先日、一緒に仕事をしている広島のFP会社ライフアンドマネークリニックが主催した「ロングステイセミナー入門講座「タイ」編」に参加させてもらった。講師をされた広島タイ交流協会の岩谷さんにいろいろ伺ったところ、意外な現状が分かった。


特に気になる生活コストだが、一部で言われているような「月12万円以内、年金だけでご夫婦ゆったりと快適に過ごせます」といった広告案内は決して正確ではなく、むしろ大きく現実と乖離しているらしい。確かにタイは治安も比較的良く、安全で、医療施設なども素晴らしく、環境面でも全く不便はないのだが、せいぜい首都のバンコク、北部のチェンマイ、南部のホワヒンくらいがロングステイに適しているくらいで、特に都市部での生活コストは快適さを求めれば日本より生活コストは高い。それと気候は「一年を通して温暖である」と広告案内にはあるが実際はとても暑く、比較的温暖といえるのは12~1月くらいである。それと英語はそれなりの階層の人を除けば、まず通用しないので、現地のコミュニティに溶け込むためにはある程度のタイ語の習得は必須である。もちろん日本人コミュニティはあることにはあるが、前述したとおりそれだけでは(国際人として)寂しいものがある。

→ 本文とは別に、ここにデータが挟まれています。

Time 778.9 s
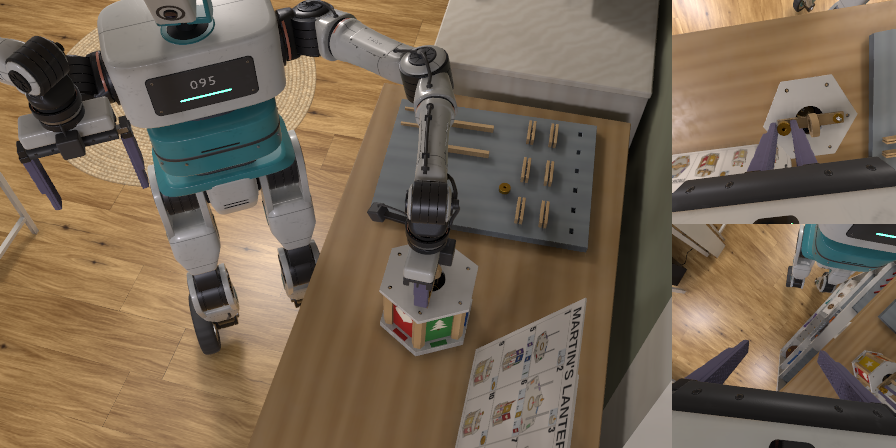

それでも海外ロングステイの魅力はある。やはり日本では決して体感できない時間の流れ、空気、環境、異文化との触れ合い等であろう。私も将来は異国の地でゆったりと執筆活動をしたいと思っている。今後日本人が第二の人生を如何に有意義に過ごすか、というテーマはますます大きなものになります。そして海外ロングステイは選択肢の一つとして定着していくことでしょう。